Author
“UԱ”
By Evan Camargo
A loud bell rang was heard across the slightly worn building, signaling the end of the day. On one side of the building, car engines roared as they remained in a row, parents ready to receive their children. On the opposite end of said building, a crowd of restless parents stood, some already walking away with their enthusiastic children, others still trying to look for their child among the eager wave of kids washing out of the school building. A small kindergartener navigated his way through the ocean of sweaty yet excited kiddies. Sulking as the little one fought his way through the crowd of older children, desperate for the arms of his mother. Once he spotted his mother, his small legs shook as he ran to her, tears obstructing his sight but he knew his mother was there. He tightly wrapped his arms around her as he shakingly broke down, unable to articulate the unwelcoming environment he was stuck in for several hours.
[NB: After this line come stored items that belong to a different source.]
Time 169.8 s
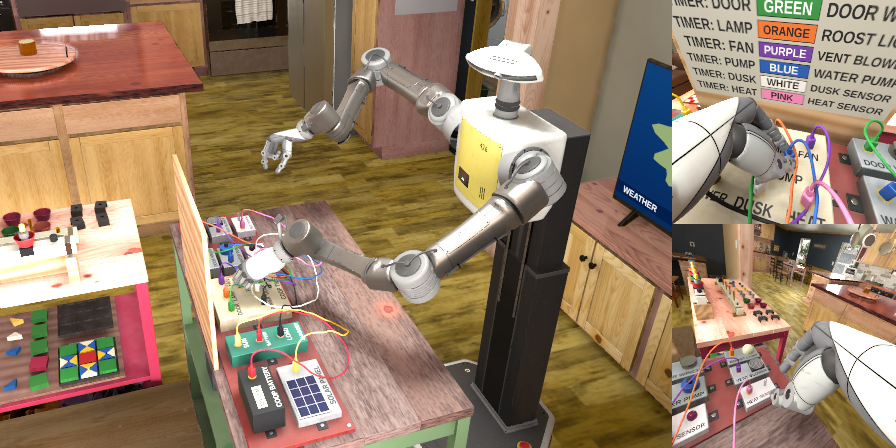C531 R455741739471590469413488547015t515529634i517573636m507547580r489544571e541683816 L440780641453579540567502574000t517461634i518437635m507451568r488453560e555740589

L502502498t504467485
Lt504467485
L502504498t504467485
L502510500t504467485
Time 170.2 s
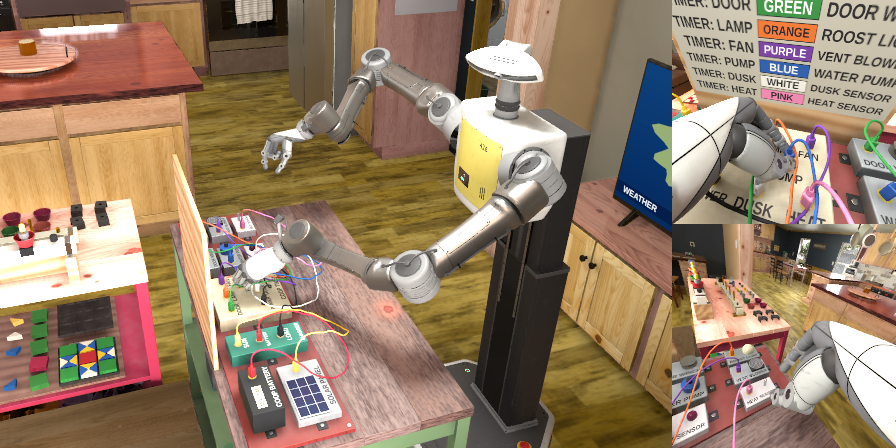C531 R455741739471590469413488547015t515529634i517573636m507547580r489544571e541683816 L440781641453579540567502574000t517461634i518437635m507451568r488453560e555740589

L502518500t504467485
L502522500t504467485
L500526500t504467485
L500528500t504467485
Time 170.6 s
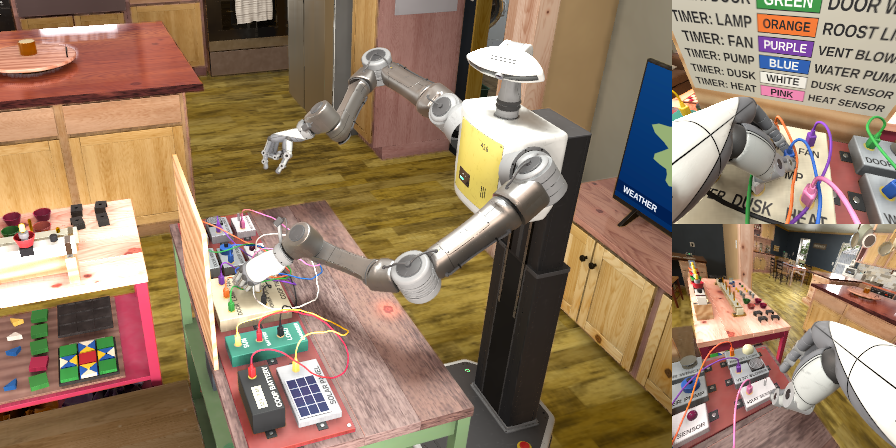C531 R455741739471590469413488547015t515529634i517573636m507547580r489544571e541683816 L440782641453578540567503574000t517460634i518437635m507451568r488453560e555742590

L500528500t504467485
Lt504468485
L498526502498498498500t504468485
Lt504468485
Unfortunately, he didn’t need to verbalize anything, as this sight was one his mother was all too familiar with. This wasn’t a case of a kindergartener having a hard time being away from his mother. No. This was a child who was placed in an inadequate space for someone learning a new language with the disadvantage of having learning difficulties. This child was me.
But kindergarten wasn’t where this scene stopped. This scenario carried on for years although my mom never got to see it again. The struggle didn’t stop, it continued but in silence. As I went through kindergarten to second grade in my, not the best funded, school-- A somewhat worn-down school building where something was always acting up. Another ceiling light blinking like it was raving until the party was shut down, another funky unidentifiable smell lost somewhere in the hall trying to find its way back home, another mysterious puddle slowly growing under a suspiciously stained ceiling tile. The playground set screeched in pain due to being used by rowdy growing children for years, without anyone checking up on its wellbeing. But the school held up. No kid complained, really, despite the struggling aspect of it, we were very much happy with our activities distracting us from the flaws our school held.
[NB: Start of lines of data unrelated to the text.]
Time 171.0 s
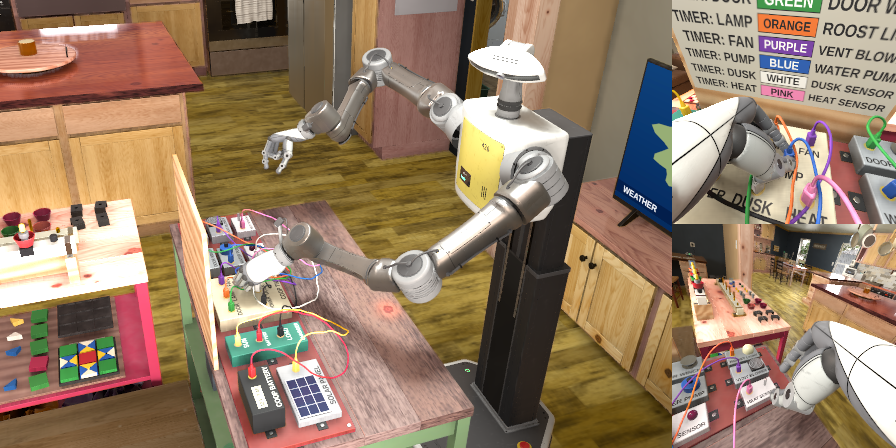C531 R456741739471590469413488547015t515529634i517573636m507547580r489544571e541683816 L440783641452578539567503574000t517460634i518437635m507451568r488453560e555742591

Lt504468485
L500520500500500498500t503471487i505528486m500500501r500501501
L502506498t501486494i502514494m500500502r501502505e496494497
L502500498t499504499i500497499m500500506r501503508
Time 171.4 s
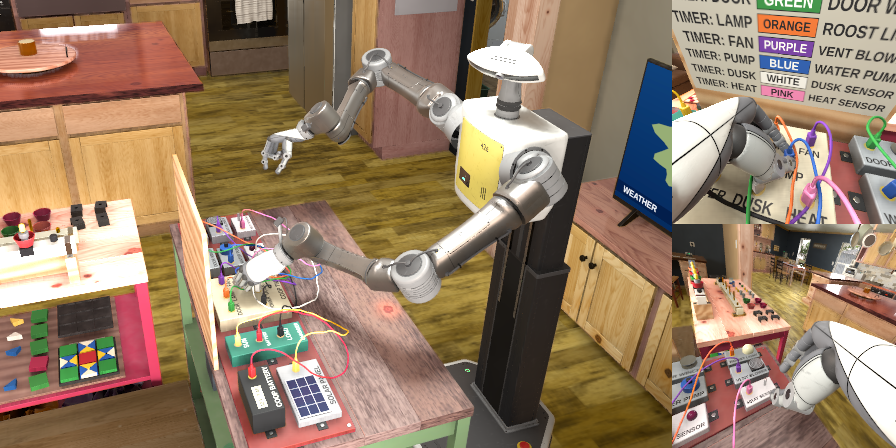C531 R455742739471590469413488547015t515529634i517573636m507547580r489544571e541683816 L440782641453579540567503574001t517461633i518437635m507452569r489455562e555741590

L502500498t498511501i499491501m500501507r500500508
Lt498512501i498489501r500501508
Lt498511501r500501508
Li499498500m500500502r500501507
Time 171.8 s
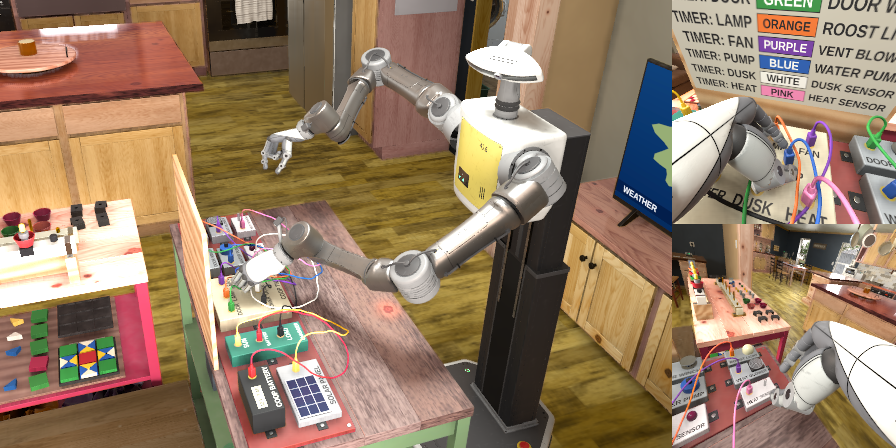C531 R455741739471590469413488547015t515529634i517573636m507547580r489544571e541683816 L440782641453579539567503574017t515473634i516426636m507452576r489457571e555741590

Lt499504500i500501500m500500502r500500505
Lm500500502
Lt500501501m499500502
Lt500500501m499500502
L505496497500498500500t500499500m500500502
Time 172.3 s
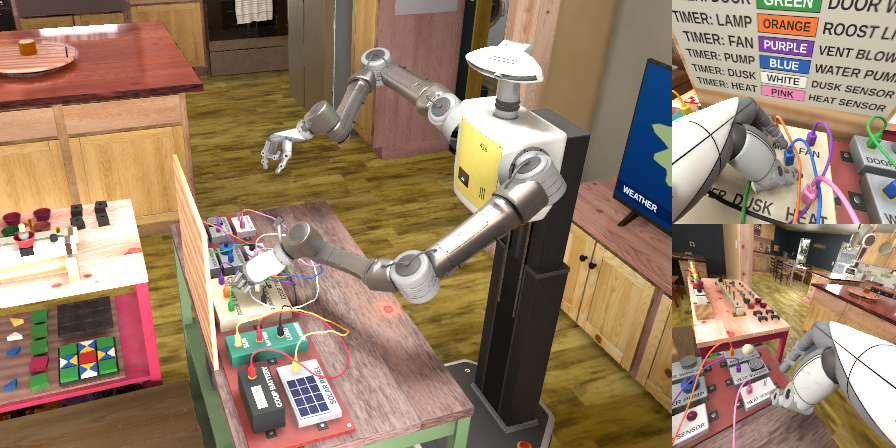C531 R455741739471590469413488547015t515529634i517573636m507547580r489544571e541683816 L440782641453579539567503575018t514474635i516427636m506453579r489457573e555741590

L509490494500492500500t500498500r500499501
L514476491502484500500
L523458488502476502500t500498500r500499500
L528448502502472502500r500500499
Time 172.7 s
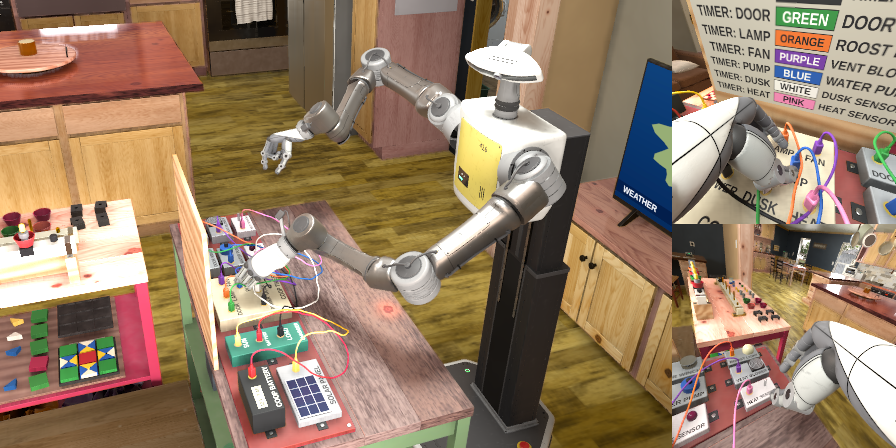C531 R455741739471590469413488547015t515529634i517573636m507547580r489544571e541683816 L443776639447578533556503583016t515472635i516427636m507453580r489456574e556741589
As a result of our school’s state, it will come to no surprise that our school didn’t exactly teach English to its full potential. From what I remember, when it came to English being taught in the bilingual classes I was destined to remain in during my duration at this particular school, English was taught scarcely. We were taught a few basic English words every day, although I don’t remember ever being taught how to use said words in sentences much less for conversations, nor do I remember being taught how to write it. What I do vividly remember is how short these lessons were, which may have to do with the fact we were only taught a few words. Purple, January, Summer, Bear. Words that, even if used in a sentence, would sound like a nonsensical list. Yet, it seemed like the kids around me picked up far more than I ever did. I couldn’t tell you if this was due to being taught outside of school, receiving extra help, or if they simply understood the lessons far better than I did. I don’t remember the full context of those lessons. But knowing what I know about my mental health today, if I wasn’t understanding what was going on, it was no doubt my learning difficulties beginning to let themselves be known. And yet, no one around me picked up on these warning signs. Instead, I was left behind. Left to struggle, left to fight back tears the moment my fellow classmates would turn their backs on me, refusing to communicate in Spanish, a language we all knew too well, and preferring to speak amongst themselves in their learning English. I was left to fend for myself.
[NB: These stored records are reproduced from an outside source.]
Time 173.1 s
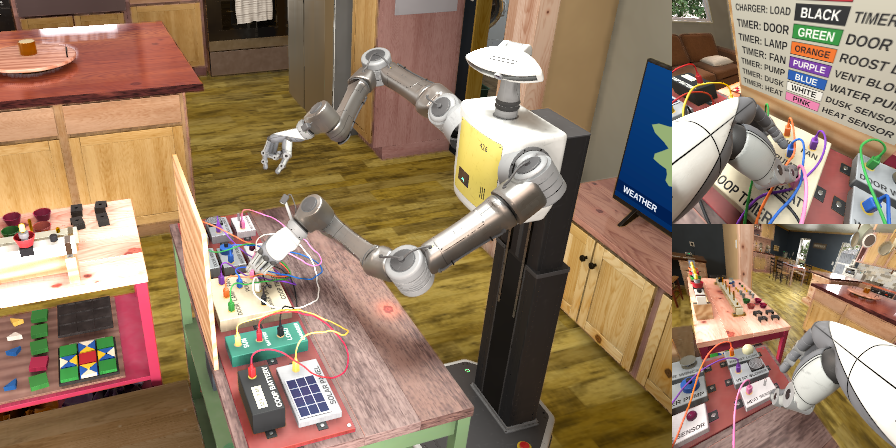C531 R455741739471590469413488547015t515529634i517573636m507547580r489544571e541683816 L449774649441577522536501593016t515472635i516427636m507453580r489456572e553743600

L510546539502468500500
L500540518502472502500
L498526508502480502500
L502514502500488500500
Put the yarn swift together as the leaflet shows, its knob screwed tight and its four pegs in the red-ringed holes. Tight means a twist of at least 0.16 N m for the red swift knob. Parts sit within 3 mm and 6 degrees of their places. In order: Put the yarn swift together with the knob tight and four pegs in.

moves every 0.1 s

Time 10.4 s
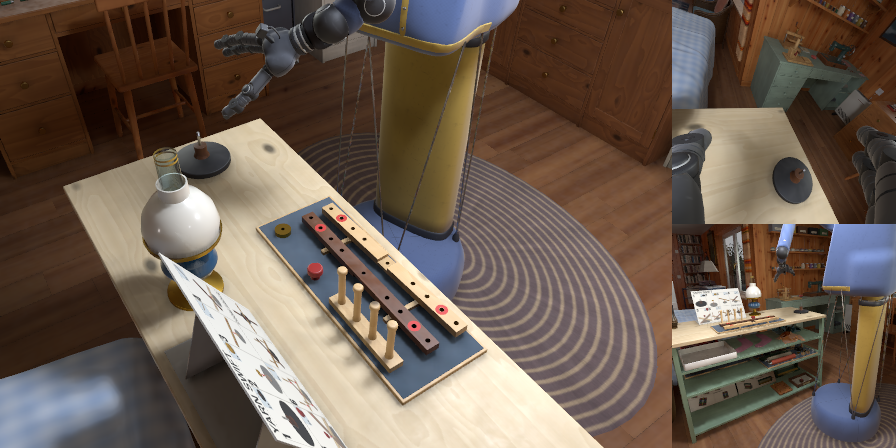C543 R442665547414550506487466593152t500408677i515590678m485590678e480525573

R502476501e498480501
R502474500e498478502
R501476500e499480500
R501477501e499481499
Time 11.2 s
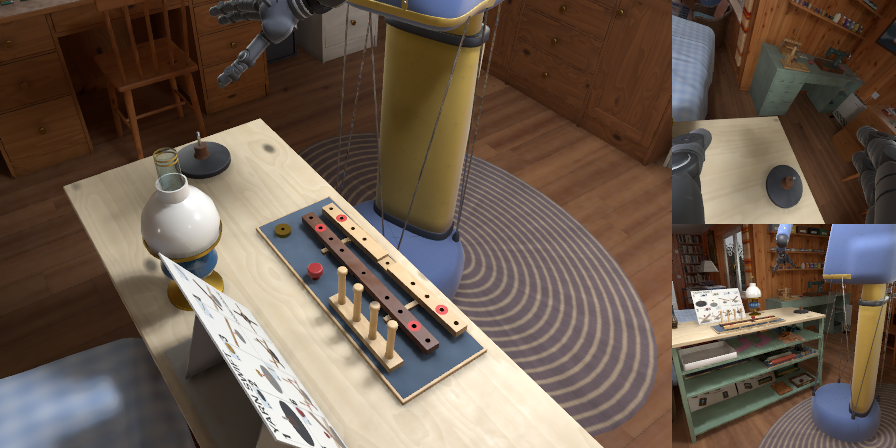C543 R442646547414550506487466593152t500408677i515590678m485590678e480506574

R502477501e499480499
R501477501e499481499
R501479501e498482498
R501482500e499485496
Getting through kindergarten up to second grade was quite easy in this school, due to how Spanish dominated the class lessons. The real monster woke up when my mom remarried and we moved to the other side of town, where I was enrolled in a better funded public school. In these bilingual classes, the English monster was in complete control of the communication system. English was no longer part of the supporting cast, English was the star of the show now. With Spanish merely fixing the spotlight for English when no one else could reach the high, hard to reach, spaces. I was thrown into this practically fully English class without really understanding what was going on yet. But my third-grade teacher wasn’t exactly the warmest person, and I was mortified of the punishment I would receive from my parents if I didn’t pull myself together. Feeling like I had no one to turn to, no one to rely on, I was left to my own devices to push through this language barrier I had been fighting a losing battle against for years.
My saving grace for that time, my device I was able to use to help myself, was the fact my brother was barely a teenager, slightly rebelling in his own way by beginning to consume English media outside of school. I began slowly picking up on the speaking and audible portion of English by showing curiosity about the English music, shows, and movies he’d consumed at the time. Despite the fact our parents disapproved of us speaking English or consuming English media at home, as they felt the need to constantly be aware of what we were hearing and what we were talking about. We would giggle quietly as we huddled around the family PC listening to my brother’s favorite rock bands, mumbling the English lyrics which, way more often than not, I had no idea what they meant. Still, this silly bonding experience was what slowly helped me speak and audibly understand English. Through questionable, yet helpful, songs such as “True Friends” by Bring Me The Horizon, “Fangirl” by Ghost Town, “Fallen Angels” by Black Veil Brides, and “Corpse Grindin’ Man” by Harley Poe. Yes. You read that right, Corpse Gridin’ Man. If you try to guess what the song is about, you'd most likely guess correctly. Like I said, this was my thirteen to fourteen year old brother sharing English music with a nine-year old me at the time.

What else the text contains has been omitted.